Whether its hormones, antibiotics or heavy metals, the way such substances could react when exposed to heat are of special concern to cannabis growers like Kyle Kushman, who has won over a dozen cannabis cups and numerous other awards throughout his more than a quarter century in the industry. Kushman is not only concerned about manure from factory farms, but also worries products derived from wild animals, such as bat guano, could be contaminated by pollution. Kushman also maintains that veganic nutrients are better suited to indoor growing. He worries not only about contaminants, but also how animal derived products may impact soil PH, which is crucial for proper nutrient uptake in hydroponic growing methods. After switching to entirely veganic nutrients, Kushman was so impressed with the vegan weed he grew that he became a vocal advocate for veganics within the cannabis industry and even started his own veganic nutrient line, Vegamatrix. “We found that the produce grown with Vegamatrix has levels of arsenic, cadmium, mercury and lead in the parts per billion range, 200 to 600 parts per billion, where everybody else is in the parts per millions,’ Kushman said. “That’s 1,000 times lower.”
Another award-winning cannabis cultivator, Robert Elam of 7 Points Oregon, also believes veganic nutrients provide better results when growing cannabis indoors. Having long used organic nutrients, when 7 Points Oregon upgraded to a larger commercial facility, Elam and his partner began taking a closer look at what their nutrients were made of. They learned the nutrients were mostly composed of fermented plant material and discovered BioCanna, a completely veganic line. They switched to the system, partly motivated by the smaller carbon footprint of veganic nutrients. Like Kushman, Elam found his vegan weed plants were healthier and the flower they produced superior after the switch. “We feel that the nutrients are more readily available to the plant and more digestible,” Elam said. “I think the end result was a well-balanced flower with a really clean smoke.”

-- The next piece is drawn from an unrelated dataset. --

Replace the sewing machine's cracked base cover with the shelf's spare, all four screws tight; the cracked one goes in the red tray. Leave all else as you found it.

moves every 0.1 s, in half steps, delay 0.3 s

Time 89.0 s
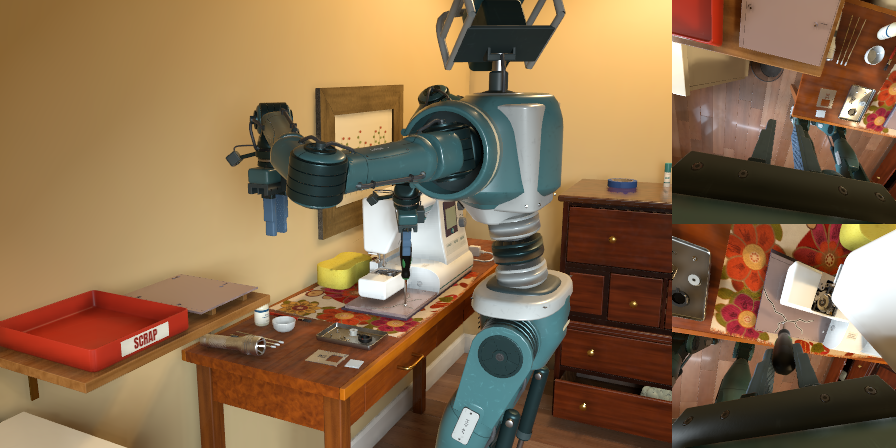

Veganic nutrients potentially offer growers a simple way to reduce their environmental impact while providing consumers a safer product. However, there is no body in the US offering veganic certifications for either cannabis or other crops at this time. Though in the UK there does exist an organic stock-free standard for food crops, organic or veganic certifications for cannabis have yet to be implemented in the US, due to the fact cannabis is still illegal at the federal level. However, the nutrients used to grow cannabis can be certified as organic and have their ingredients verified. For now, asking dispensaries or growers what nutrients they use is the only way for consumers to know whether they’re smoking pure dope or dung.